Key state lawmakers working on health care reform on Tuesday embraced an incremental approach to broadening access and lowering costs as they released a report that says it would take years to pull off a more radical move to government-backed universal health coverage.
The report by three independent consultants built on 30 hours of testimony to the Assembly Select Committee on Health Care Delivery Systems and Universal Coverage between October and February.
It's about "a short-term approach and a long-term vision," said committee co-chair Assemblyman Joaquin Arambula (D-Delano).
"We put our heart and soul into this," said Assemblyman Jim Wood (D- Healdsburg), the other panel co-chair.
While acknowledging their strategy is more "methodical" than many activists want, Wood was not apologetic about backing a step-by-step approach.
"Even one small tweak to the system could have huge ramifications to another part of the system," he said.
Arguing that it would take several years and a lot of heavy political lifting at the state and federal levels to move to a so-called single-payer health care system, the report recommends taking a series of short-term steps to improve coverage, affordability and access while simultaneously studying how to get to universal coverage.

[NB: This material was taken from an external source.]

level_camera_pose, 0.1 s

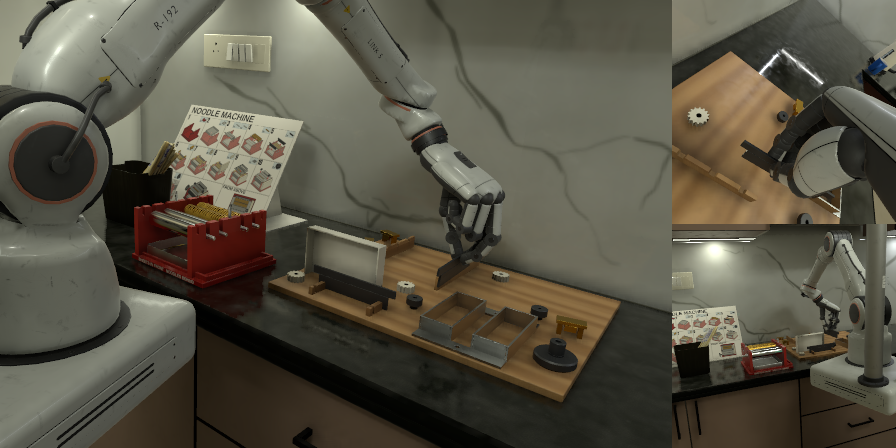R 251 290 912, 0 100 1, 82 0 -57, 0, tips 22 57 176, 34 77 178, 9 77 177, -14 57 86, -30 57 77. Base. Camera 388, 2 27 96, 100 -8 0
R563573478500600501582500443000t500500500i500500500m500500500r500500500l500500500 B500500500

Some of the key proposals:
- Expand Medi-Cal to all eligible adults who are in the U.S. illegally. The program is currently available to unauthorized immigrants under the age of 19.
- Permit unauthorized immigrants to buy subsidized insurance through Covered California.
- Use state money to expand Covered California subsidies for consumers who make too much to qualify for federal subsidies.
- Increase payments to providers who treat Medi-Cal patients.
- Explore setting up a "public option," a state-backed insurance plan that would compete against private plans.
- Create a state tax penalty for failing to buy health insurance, replacing the Affordable Care Act mandate that the federal government eliminated in the recently-passed tax bill.
While generally endorsing the report's recommendations, Wood and Arambula were not ready to back the call for a state mandate, which also has the support of Covered California and the California Association of Health Plans.
"Subsidies are more of an incentive than mandates are," said Arambula.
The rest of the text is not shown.